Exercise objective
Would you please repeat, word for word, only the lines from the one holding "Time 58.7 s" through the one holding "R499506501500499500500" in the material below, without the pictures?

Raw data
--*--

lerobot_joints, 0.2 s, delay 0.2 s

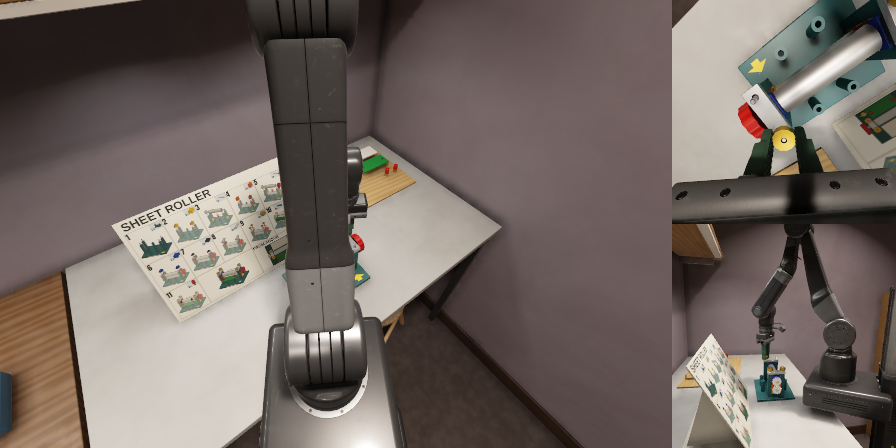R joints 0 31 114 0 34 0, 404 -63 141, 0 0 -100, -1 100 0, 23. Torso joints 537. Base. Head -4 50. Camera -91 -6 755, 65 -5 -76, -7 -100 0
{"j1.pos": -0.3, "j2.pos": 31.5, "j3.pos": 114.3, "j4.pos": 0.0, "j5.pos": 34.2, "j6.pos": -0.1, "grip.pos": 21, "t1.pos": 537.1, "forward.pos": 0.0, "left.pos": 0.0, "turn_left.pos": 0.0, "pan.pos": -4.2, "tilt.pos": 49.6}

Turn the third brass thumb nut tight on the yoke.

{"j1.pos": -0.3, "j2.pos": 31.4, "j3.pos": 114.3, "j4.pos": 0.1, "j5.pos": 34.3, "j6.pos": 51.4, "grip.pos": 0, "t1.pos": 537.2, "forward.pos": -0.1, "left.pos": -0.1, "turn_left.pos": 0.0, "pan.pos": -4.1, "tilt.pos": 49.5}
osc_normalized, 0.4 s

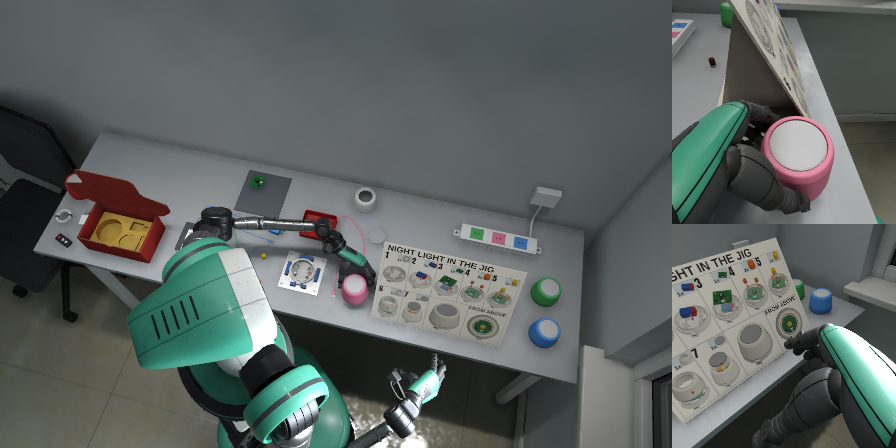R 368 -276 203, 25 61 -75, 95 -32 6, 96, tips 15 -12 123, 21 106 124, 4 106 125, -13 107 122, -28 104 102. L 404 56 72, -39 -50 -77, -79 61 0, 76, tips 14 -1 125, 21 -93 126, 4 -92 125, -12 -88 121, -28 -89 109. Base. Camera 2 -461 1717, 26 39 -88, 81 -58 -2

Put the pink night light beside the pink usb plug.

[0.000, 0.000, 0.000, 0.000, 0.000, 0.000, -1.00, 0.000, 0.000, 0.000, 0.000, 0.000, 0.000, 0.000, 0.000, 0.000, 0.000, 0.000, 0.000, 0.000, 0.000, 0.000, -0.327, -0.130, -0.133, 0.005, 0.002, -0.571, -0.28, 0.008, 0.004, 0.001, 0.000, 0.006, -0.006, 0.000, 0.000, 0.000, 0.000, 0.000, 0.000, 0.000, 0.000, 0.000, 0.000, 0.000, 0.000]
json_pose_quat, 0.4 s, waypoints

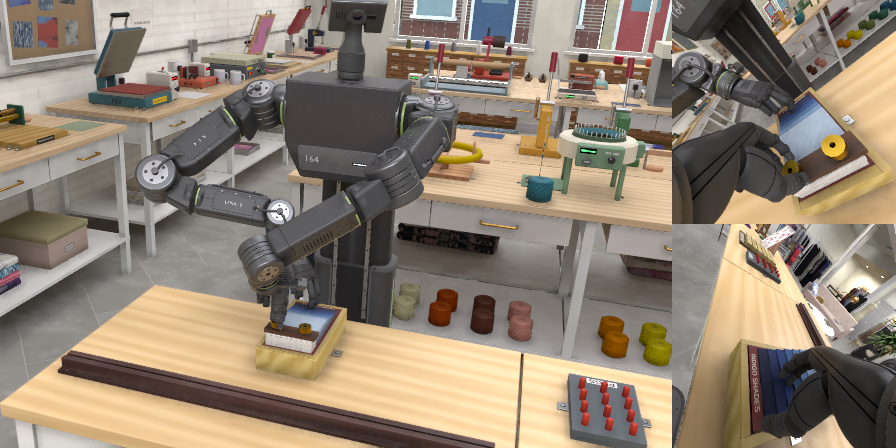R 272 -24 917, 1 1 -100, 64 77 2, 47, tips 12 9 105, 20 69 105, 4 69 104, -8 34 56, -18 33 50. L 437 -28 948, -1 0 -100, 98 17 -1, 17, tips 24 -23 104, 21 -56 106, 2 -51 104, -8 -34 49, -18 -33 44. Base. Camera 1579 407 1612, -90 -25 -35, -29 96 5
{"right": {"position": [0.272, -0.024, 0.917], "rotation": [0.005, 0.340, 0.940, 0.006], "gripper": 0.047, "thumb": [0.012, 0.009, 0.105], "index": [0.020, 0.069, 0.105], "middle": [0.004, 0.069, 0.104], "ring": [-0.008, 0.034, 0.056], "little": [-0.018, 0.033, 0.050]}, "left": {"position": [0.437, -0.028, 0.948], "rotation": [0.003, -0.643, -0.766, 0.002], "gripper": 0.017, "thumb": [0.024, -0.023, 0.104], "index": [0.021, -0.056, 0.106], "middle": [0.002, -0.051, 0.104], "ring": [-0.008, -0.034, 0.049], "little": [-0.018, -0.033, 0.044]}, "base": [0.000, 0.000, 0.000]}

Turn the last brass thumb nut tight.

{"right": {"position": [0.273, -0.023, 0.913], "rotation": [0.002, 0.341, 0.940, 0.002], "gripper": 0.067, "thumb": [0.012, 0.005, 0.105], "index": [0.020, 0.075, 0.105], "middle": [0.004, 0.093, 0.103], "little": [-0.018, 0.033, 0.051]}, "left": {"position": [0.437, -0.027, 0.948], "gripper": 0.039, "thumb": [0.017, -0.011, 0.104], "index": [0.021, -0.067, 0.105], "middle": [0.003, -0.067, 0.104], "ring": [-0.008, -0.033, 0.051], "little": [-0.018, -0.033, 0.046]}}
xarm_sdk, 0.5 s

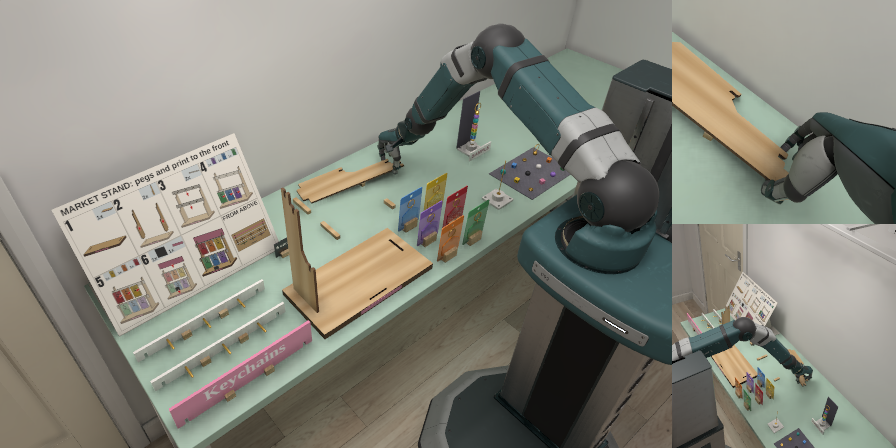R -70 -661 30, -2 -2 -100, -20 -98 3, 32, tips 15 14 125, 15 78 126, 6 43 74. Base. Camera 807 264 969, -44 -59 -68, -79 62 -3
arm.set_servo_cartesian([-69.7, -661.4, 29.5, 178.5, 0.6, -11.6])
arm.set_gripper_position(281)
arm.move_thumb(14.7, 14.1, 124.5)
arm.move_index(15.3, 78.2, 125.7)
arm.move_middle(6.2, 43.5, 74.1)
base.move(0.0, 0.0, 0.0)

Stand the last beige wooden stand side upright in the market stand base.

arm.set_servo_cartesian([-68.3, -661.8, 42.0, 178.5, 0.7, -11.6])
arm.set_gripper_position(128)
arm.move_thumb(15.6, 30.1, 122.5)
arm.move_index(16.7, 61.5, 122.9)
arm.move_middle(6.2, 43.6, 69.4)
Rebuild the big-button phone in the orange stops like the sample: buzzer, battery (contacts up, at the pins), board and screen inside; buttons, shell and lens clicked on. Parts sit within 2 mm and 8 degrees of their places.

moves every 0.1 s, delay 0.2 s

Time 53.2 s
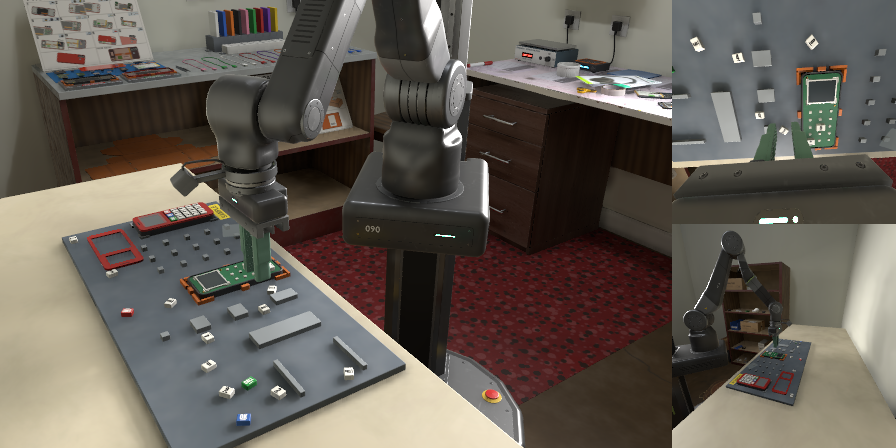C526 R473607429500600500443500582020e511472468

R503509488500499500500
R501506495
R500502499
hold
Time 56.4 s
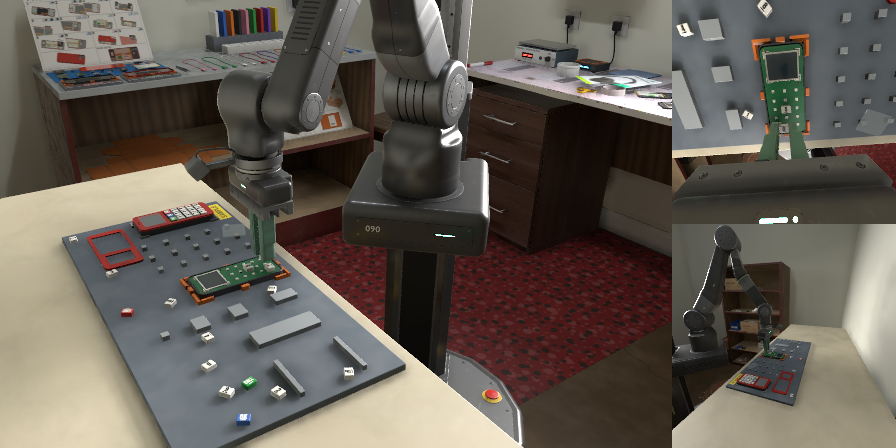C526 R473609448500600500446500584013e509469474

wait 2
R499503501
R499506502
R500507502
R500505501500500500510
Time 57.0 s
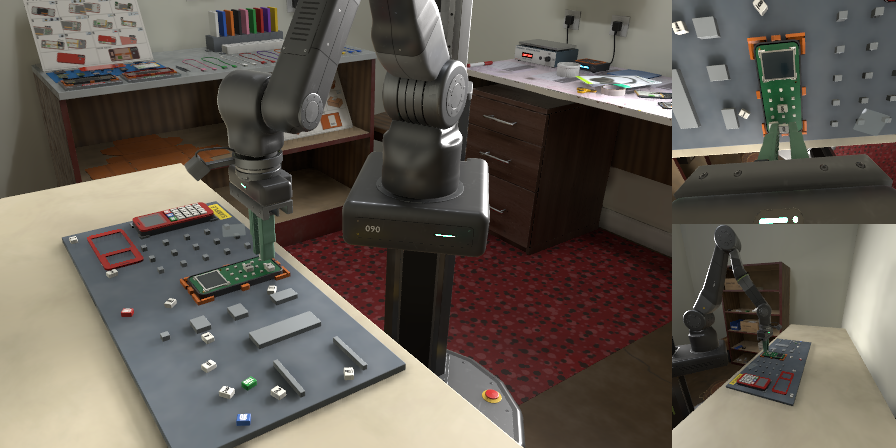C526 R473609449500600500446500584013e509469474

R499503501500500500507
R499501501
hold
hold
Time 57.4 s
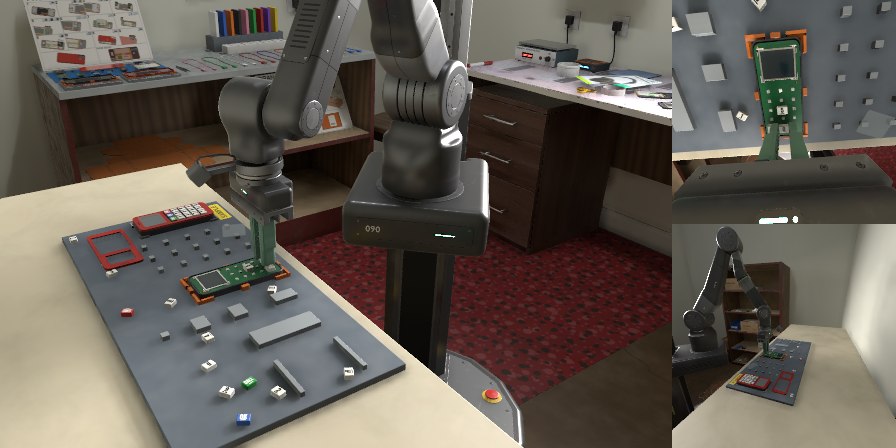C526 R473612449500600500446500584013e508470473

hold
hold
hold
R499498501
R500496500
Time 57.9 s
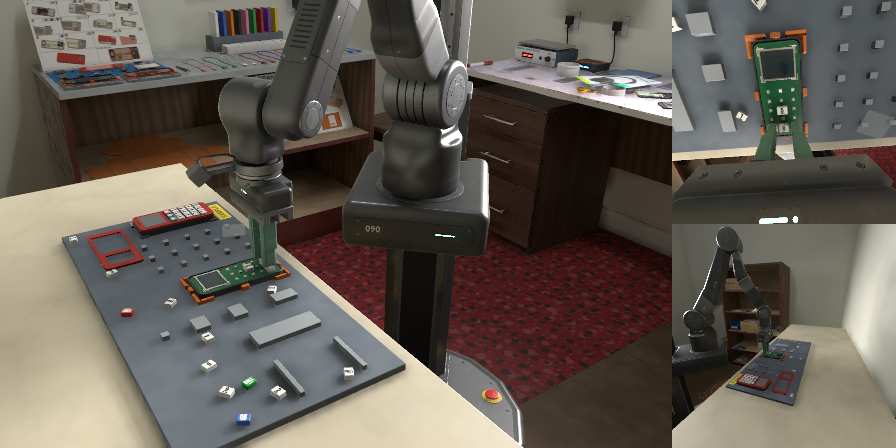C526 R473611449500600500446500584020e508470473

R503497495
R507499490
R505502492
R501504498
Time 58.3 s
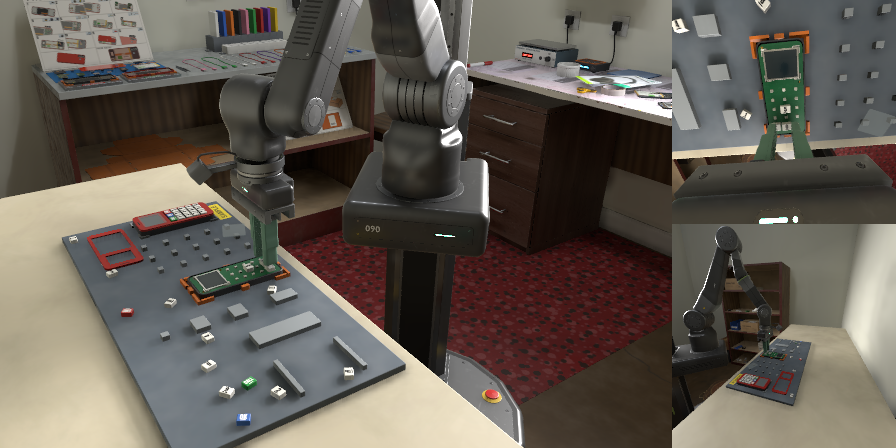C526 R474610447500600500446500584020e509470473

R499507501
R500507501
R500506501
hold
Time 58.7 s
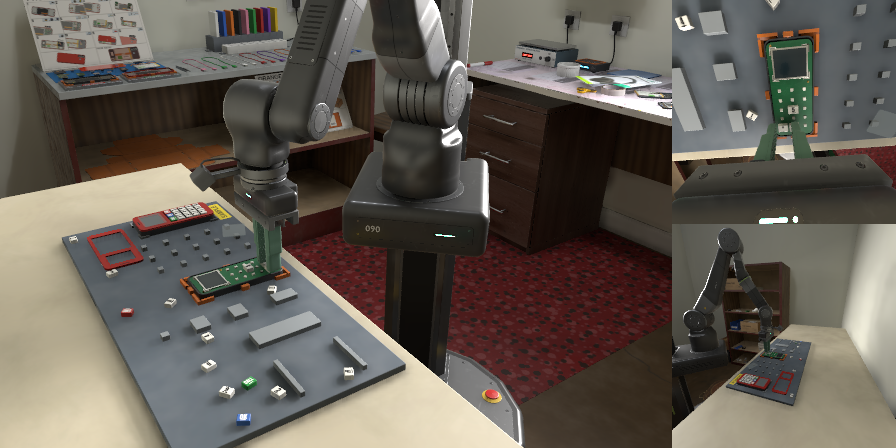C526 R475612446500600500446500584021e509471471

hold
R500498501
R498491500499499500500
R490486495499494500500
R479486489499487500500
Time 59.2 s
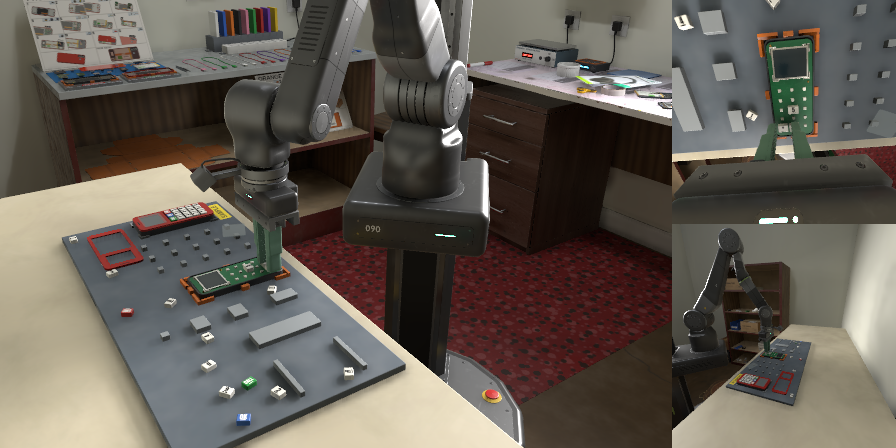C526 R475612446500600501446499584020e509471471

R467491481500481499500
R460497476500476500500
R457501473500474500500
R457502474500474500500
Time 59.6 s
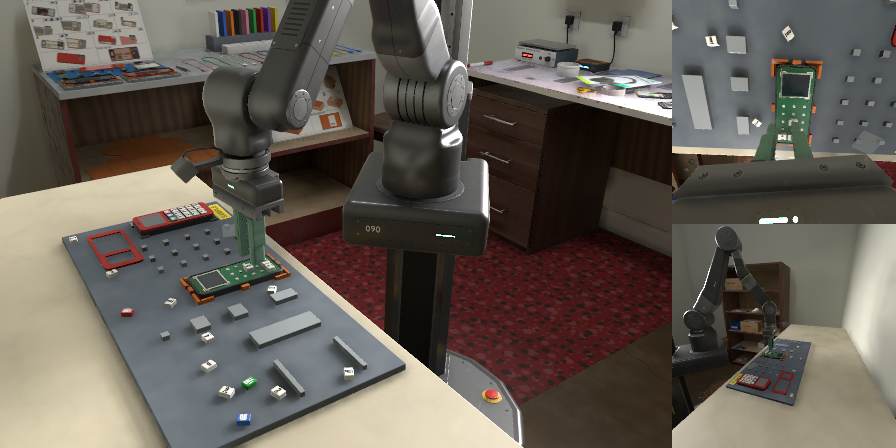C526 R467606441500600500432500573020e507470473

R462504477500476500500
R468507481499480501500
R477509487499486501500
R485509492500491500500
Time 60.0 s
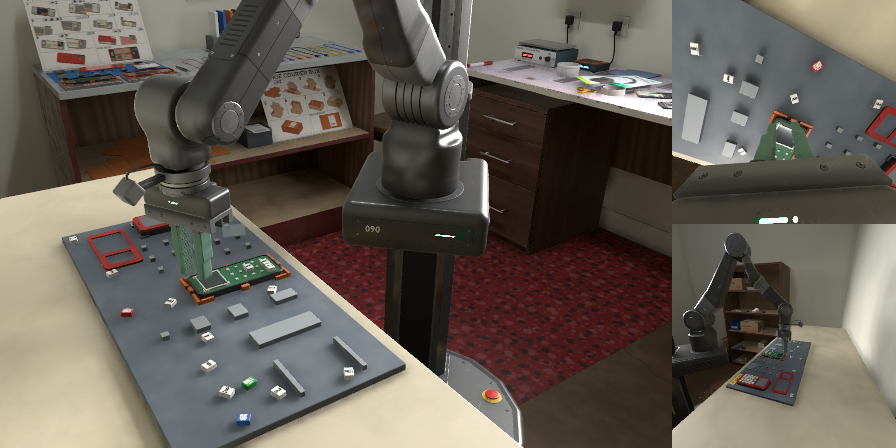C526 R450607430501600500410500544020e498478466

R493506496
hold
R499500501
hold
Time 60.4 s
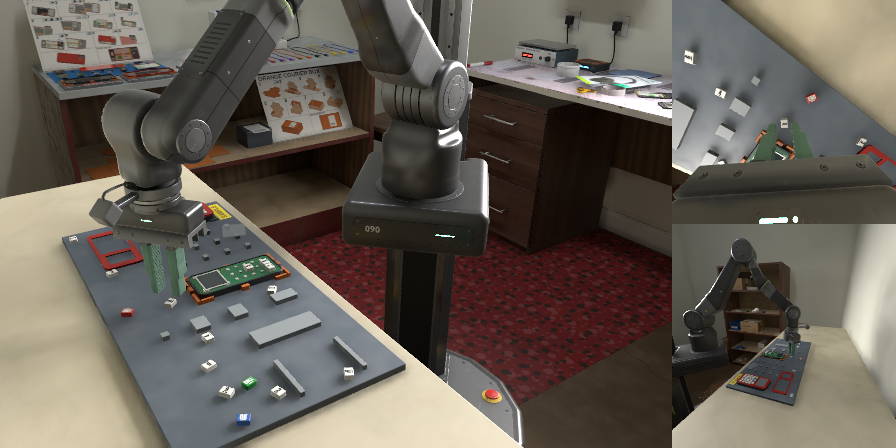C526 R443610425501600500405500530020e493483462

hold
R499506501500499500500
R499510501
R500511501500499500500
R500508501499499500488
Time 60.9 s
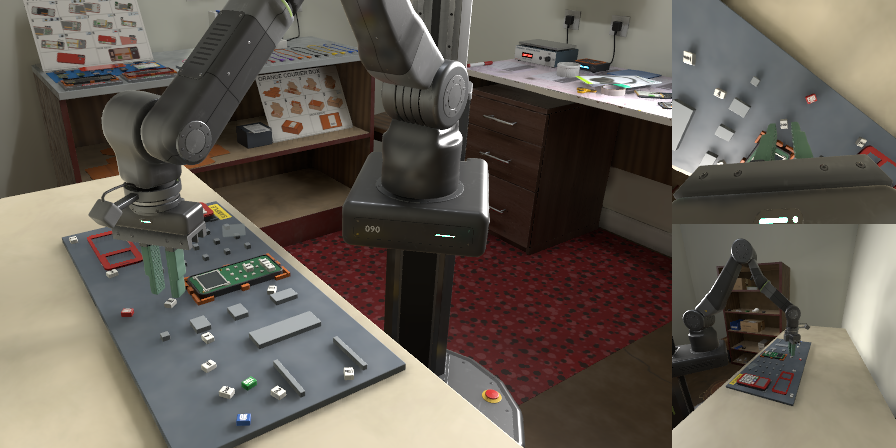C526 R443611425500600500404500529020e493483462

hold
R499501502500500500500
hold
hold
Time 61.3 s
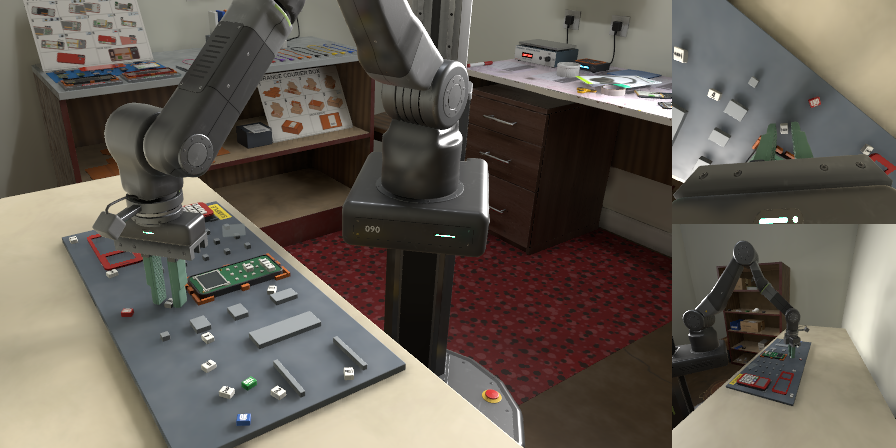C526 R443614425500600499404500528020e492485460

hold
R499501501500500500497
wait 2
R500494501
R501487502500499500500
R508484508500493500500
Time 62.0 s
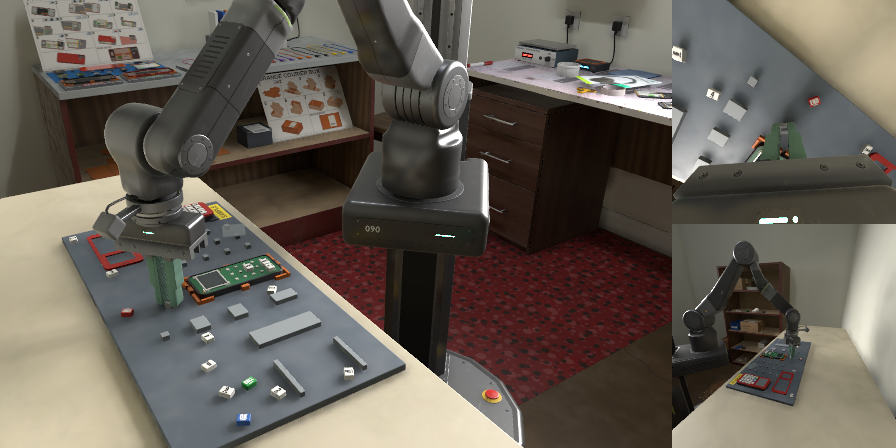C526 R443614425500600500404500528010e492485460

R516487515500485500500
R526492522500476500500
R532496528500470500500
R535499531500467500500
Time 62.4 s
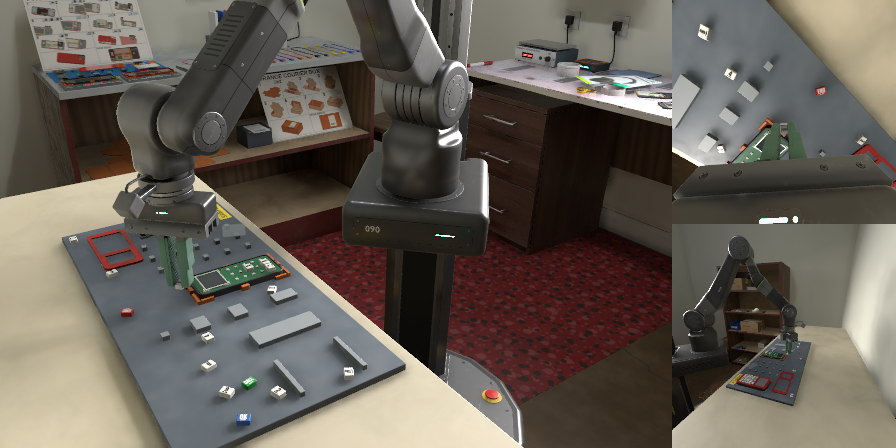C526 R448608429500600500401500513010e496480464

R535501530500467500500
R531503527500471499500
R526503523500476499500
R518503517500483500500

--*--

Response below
Time 58.7 s
C526 R475612446500600500446500584021e509471471

hold
R500498501
R498491500499499500500
R490486495499494500500
R479486489499487500500
Time 59.2 s
C526 R475612446500600501446499584020e509471471

R467491481500481499500
R460497476500476500500
R457501473500474500500
R457502474500474500500
Time 59.6 s
C526 R467606441500600500432500573020e507470473

R462504477500476500500
R468507481499480501500
R477509487499486501500
R485509492500491500500
Time 60.0 s
C526 R450607430501600500410500544020e498478466

R493506496
hold
R499500501
hold
Time 60.4 s
C526 R443610425501600500405500530020e493483462

hold
R499506501500499500500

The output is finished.